Yes, definitely. Especially if you want to publish in high-impact journals; you need to have this interdisciplinary aspect.
Nowadays, we are especially interested in exploring the possibilities that solid-state NMR offers in terms of looking at the RNA part of our complexes. In solution, we can look at large proteins or protein complexes because proteins have methyl groups and methyl groups can still be seen at very high molecular weights, but RNA is different. RNA doesn’t have any methyl groups and there are actually no chemical groups that are easily seen from the RNA part of molecular machines of several hundreds of kilodalton in solution.
When we studied the structure of the RNP methylation enzyme, we could watch the proteins in action, because we had the methyl groups of the proteins. However, we had one part of the complex, namely the RNA part, which remained obscure to us and silent.
I actually always like to compare NMR spectra with the molecule talking to us. You let the reaction start in the NMR tube and the molecule talks to you by shifting the peaks and telling you: “I’m here… I’m doing this, I’m doing that.”
The RNA wouldn’t talk to us. The reason for that is because there is no real chemical moiety in the RNA molecule that is still observable in molecular machines of high molecular weight. All resonances have just become too broad to be observed. The way we somehow got information on the NMR conformation is through small-angle neutron scattering with contrast matching, and through biochemical assays, but we would really love to be able to see the RNA talking to us and reporting on its state and on what it’s doing at specific steps during the reaction.
We believe that solid-state NMR might be the only technique that is able to give us this information. That’s why we embarked on developing a methodology to watch the RNA in solid-state NMR. When we started this project, there had been only very few things done on RNA in solid-state NMR. We had to develop the methodology to assign the NMR resonances, collect structural restraints and solve the structure of the RNA by solid-state NMR, which we did successfully.
Now, we are progressing to the next step, namely, looking at the RNA in the context of molecular machines. We have obtained really beautiful spectra of the RNA component of our large RNP methylation complex with excellent line widths and we are really excited about the possibility of now watching the RNA in the complex using solid-state NMR.

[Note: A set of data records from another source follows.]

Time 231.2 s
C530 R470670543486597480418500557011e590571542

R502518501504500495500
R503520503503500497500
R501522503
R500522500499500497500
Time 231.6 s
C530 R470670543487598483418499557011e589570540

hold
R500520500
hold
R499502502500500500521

About Prof. Dr. Teresa Carlomagno
Prof. Dr Teresa Carlomagno studied chemistry in Naples, Italy. She did her PhD partly in Naples and partly in Germany, in the group led by Christian Griesinger in Frankfurt, where she also stayed on for a post-doc. Then, she moved to The Scripps Research Institute in the US to work together with James Williamson.

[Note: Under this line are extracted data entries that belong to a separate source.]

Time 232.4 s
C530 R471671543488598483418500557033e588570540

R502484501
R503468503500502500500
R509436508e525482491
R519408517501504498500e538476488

With Christian, Prof. Dr. Carlomagno learned all the NMR and the methodology development side of NMR. With James Williamson, she wanted to learn the wet-lab part and she was particularly interested in RNA structure at the time. RNA structure was just coming up. People mostly liked to focus on proteins, but she wanted to learn how to produce RNA and how to look at RNA interactions with proteins, so she moved to the Williamson lab where she spent two years as a post-doc.
Then, she took up a group leader position at the Max Planck Institute in Goettingen. From there, she moved to the EMBL, where she also had a group leader position for about seven years. Since summer 2015, Prof. Dr Carlomagno has been in Hannover, where she holds a professorship. She’s also associated with the Helmholtz Centre for Infection Research in Braunschweig.